Policy Documents

Macroeconomic Effects of Reducing the Effective Tax Rate on Repatriated Foreign Subsidiary Earnings in a Credit- and Liquidity-Constrained Environment

Allen Sinai –
January 30, 2009

Study Summary

  • 23% of AJCA repatriated funds went towards hiring and training of U.S. employees.
  • Increasingly, U.S. companies are earning a larger portion of profits oversees. This means there is more and more money being earned and held overseas. It is estimated that in 2007 38% of sales for S&P 500 companies were derived from foreign activities.

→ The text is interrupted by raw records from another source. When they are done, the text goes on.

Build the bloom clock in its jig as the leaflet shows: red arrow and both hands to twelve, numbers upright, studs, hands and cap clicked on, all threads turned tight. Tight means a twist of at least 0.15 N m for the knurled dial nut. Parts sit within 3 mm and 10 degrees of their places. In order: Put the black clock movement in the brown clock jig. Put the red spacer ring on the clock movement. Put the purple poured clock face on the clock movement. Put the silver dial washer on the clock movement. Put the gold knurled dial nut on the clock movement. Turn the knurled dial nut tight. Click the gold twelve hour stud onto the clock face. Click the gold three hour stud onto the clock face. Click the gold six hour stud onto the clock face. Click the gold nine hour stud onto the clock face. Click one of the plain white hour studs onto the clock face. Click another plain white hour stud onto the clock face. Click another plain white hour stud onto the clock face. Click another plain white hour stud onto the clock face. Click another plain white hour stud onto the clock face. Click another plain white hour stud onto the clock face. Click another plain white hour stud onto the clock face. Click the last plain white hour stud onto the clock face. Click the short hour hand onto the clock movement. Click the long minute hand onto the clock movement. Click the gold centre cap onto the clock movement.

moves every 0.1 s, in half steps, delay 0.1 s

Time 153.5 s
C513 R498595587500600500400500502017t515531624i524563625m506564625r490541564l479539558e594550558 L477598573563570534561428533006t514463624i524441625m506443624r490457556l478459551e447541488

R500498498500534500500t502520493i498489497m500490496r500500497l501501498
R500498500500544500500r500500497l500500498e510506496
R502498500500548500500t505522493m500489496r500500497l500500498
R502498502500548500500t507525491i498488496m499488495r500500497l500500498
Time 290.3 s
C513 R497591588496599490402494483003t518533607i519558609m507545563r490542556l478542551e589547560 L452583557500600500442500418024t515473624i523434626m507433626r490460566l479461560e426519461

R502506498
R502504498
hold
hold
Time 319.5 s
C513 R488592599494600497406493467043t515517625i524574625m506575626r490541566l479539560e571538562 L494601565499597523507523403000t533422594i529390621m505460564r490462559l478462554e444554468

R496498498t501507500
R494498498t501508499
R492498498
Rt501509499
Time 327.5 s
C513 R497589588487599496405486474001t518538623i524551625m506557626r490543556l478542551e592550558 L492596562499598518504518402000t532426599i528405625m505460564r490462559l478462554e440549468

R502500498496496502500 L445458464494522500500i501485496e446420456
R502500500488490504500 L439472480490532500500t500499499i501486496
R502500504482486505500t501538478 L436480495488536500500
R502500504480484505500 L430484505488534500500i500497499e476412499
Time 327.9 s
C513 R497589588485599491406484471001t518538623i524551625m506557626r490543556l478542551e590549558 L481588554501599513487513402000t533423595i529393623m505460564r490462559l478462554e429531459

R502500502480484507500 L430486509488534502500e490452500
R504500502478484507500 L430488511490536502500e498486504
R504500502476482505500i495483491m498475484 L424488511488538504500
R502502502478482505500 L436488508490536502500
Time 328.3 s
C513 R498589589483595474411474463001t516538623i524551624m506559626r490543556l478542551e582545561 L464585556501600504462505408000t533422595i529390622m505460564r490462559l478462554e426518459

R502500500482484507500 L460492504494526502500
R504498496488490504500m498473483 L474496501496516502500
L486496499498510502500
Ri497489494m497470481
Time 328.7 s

This means repatriated funds could be substantially greater than in 2004.
  • It is estimated that $565 billion could be repatriated this time around.
  • Another one-time repatriation could increase real GDP by an average of $62 billion a year over five years.
  • Spending on Research & Development would increase by an estimated $7 billion per year over five years.
  • Models show a new one-time repatriation could help reduce the federal budget deficit by $47.6 billion a year over five years.
  • Corporate cash flow would increase by an estimated $134.4 billion a year over five years; it is predicted that this additional money would be spent principally on plant and equipment. This would indicate a significant improvement for nonfinancial corporations.
  • Overall, repatriation could increase liquidity, reduce the need for borrowing, increase cash flow and stimulate capital spending and hiring.